Flood irrigation is the oldest method of applying water to crops, relying on gravity to flood the land or channels between rows. This method is generally considered the least efficient when compared to modern pressurized systems. The performance of flood irrigation is highly variable, depending significantly on local soil conditions, field preparation, and the management practices employed by the irrigator. Efficiency rests on how well the water application is controlled and how much is lost before reaching the plant roots.
Quantifying Water Application Efficiency
The efficiency of any irrigation method is measured by its Application Efficiency, which is the percentage of water delivered to the field that is stored in the crop’s root zone for use. Traditional flood irrigation systems are typically rated with an application efficiency ranging from 40% to 70%. This means that 30% to 60% of the applied water is lost to mechanisms other than crop uptake. By comparison, high-efficiency systems like drip irrigation can achieve application efficiencies exceeding 90%.

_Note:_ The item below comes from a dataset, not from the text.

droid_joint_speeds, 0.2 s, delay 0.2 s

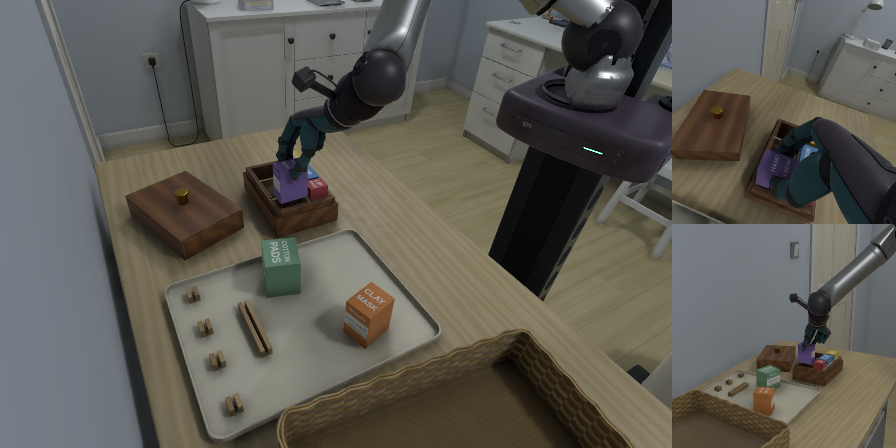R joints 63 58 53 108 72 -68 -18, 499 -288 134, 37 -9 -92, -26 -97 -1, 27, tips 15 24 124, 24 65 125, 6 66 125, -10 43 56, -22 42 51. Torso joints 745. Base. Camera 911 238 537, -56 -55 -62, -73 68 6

A related metric is Distribution Uniformity, which describes how evenly the water is spread across the entire field. Poor uniformity is a major inefficiency in flood irrigation, causing some areas to be over-watered while others are under-watered. This uneven application often forces the irrigator to apply excess water to ensure the driest parts of the field receive enough moisture.

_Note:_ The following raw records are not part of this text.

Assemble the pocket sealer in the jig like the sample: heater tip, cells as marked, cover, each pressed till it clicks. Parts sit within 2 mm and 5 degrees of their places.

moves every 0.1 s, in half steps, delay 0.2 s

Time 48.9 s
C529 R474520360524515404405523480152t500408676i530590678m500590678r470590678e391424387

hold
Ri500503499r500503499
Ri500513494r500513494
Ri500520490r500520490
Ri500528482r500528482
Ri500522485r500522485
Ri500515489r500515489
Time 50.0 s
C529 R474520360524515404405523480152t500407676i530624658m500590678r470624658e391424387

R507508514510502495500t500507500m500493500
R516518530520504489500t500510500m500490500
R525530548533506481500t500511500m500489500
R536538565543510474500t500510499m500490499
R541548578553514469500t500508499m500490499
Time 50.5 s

Factors Driving Water Waste
The first loss is Deep Percolation, which occurs when water infiltrates below the crop’s root zone. This water becomes inaccessible to the plant and is often lost to groundwater, sometimes leading to rising water tables and waterlogging. Deep percolation is particularly pronounced in sandy soils, where the high infiltration rate allows water to move rapidly past the root zone.
Another major mechanism is Runoff, where water flows off the end of the field into drainage systems. This loss is directly related to the field’s slope, the volume of water applied, and the rate of flow. If the inflow rate is too high for the soil to absorb, or if the field is not perfectly level, the excess water flows away without infiltrating. Poorly managed flow rates can also cause soil erosion, which further degrades the field’s ability to absorb water uniformly.
The third loss factor is Evaporation, which removes water directly from the soil surface into the atmosphere. While flood irrigation generally experiences less evaporation than some spray systems because the water is on the surface for a shorter time and the droplets are not atomized, surface water is still exposed. Water sitting in open furrows or basins, especially during hot, windy conditions, contributes to the overall water wastage before it can soak into the soil.
Modern Improvements in Surface Irrigation Management
The efficiency of surface irrigation can be significantly enhanced through modern management and technology. One of the most impactful improvements is Laser Leveling, which uses GPS-guided machinery to create a field with a precise, uniform slope or a perfectly flat basin. This precision grading ensures water spreads evenly and rapidly across the field, drastically reducing localized deep percolation and end-of-field runoff.
Another practice is Surge Flow, which involves applying water in intermittent pulses rather than a continuous stream. The initial wetting and subsequent brief drying periods cause fine soil particles to settle and “seal” the surface of the furrow. This temporary reduction in the infiltration rate allows the water to travel further down the field more uniformly, improving distribution and reducing the deep percolation losses at the head of the field.
To directly address the runoff problem, growers implement Tailwater Recovery Systems. These systems capture the water that runs off the end of the field in a pond or sump and then pump it back to the head of the field for reuse in the next irrigation cycle. By recycling the runoff water, the overall Application Efficiency can be raised substantially, sometimes bringing the system’s performance into the 80% range or higher.